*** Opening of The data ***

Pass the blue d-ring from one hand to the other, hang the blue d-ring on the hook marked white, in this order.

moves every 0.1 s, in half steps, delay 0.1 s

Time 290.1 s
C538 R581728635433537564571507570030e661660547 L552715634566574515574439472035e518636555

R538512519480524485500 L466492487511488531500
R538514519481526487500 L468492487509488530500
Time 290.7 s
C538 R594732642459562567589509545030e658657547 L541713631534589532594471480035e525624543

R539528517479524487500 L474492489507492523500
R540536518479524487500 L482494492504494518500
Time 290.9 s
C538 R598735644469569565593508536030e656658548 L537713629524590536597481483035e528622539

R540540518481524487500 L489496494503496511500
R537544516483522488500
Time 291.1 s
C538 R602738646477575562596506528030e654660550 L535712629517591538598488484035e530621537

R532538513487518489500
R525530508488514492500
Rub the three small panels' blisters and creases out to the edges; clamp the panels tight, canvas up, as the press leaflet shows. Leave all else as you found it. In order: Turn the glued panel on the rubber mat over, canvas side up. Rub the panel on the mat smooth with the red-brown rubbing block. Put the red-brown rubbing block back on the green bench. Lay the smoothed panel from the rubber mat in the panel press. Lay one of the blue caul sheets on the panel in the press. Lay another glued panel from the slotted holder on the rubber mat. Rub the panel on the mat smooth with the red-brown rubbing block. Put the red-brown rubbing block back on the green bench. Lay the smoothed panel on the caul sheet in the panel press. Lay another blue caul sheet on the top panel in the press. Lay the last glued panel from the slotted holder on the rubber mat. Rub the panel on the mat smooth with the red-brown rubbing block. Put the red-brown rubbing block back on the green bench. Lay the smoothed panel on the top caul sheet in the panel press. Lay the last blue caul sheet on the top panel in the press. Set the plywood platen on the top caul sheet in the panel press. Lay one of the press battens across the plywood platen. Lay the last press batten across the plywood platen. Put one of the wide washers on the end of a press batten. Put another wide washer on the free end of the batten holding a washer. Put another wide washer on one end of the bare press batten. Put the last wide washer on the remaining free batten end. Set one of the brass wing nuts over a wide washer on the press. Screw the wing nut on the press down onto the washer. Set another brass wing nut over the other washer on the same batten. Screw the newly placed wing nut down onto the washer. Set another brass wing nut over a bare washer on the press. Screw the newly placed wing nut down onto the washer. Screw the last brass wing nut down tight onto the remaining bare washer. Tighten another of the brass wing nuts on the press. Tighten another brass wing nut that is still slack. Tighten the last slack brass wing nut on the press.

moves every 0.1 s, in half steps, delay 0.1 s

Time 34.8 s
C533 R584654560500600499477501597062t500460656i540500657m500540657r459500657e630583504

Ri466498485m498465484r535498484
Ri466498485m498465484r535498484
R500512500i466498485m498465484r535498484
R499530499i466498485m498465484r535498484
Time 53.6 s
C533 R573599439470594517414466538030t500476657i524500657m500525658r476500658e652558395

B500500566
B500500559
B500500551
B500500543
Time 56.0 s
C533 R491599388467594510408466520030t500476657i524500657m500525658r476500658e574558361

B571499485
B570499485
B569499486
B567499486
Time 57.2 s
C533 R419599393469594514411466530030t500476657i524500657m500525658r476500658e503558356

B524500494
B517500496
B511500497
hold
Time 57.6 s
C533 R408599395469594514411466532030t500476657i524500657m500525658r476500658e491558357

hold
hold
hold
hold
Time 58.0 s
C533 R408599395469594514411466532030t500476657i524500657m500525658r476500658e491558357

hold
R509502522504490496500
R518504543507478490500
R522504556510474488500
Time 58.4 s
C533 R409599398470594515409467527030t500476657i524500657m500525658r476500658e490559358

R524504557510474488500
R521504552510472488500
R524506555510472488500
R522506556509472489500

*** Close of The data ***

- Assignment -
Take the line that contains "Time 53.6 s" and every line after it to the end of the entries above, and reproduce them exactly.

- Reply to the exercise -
Time 53.6 s
C533 R573599439470594517414466538030t500476657i524500657m500525658r476500658e652558395

B500500566
B500500559
B500500551
B500500543
Time 56.0 s
C533 R491599388467594510408466520030t500476657i524500657m500525658r476500658e574558361

B571499485
B570499485
B569499486
B567499486
Time 57.2 s
C533 R419599393469594514411466530030t500476657i524500657m500525658r476500658e503558356

B524500494
B517500496
B511500497
hold
Time 57.6 s
C533 R408599395469594514411466532030t500476657i524500657m500525658r476500658e491558357

hold
hold
hold
hold
Time 58.0 s
C533 R408599395469594514411466532030t500476657i524500657m500525658r476500658e491558357

hold
R509502522504490496500
R518504543507478490500
R522504556510474488500
Time 58.4 s
C533 R409599398470594515409467527030t500476657i524500657m500525658r476500658e490559358

R524504557510474488500
R521504552510472488500
R524506555510472488500
R522506556509472489500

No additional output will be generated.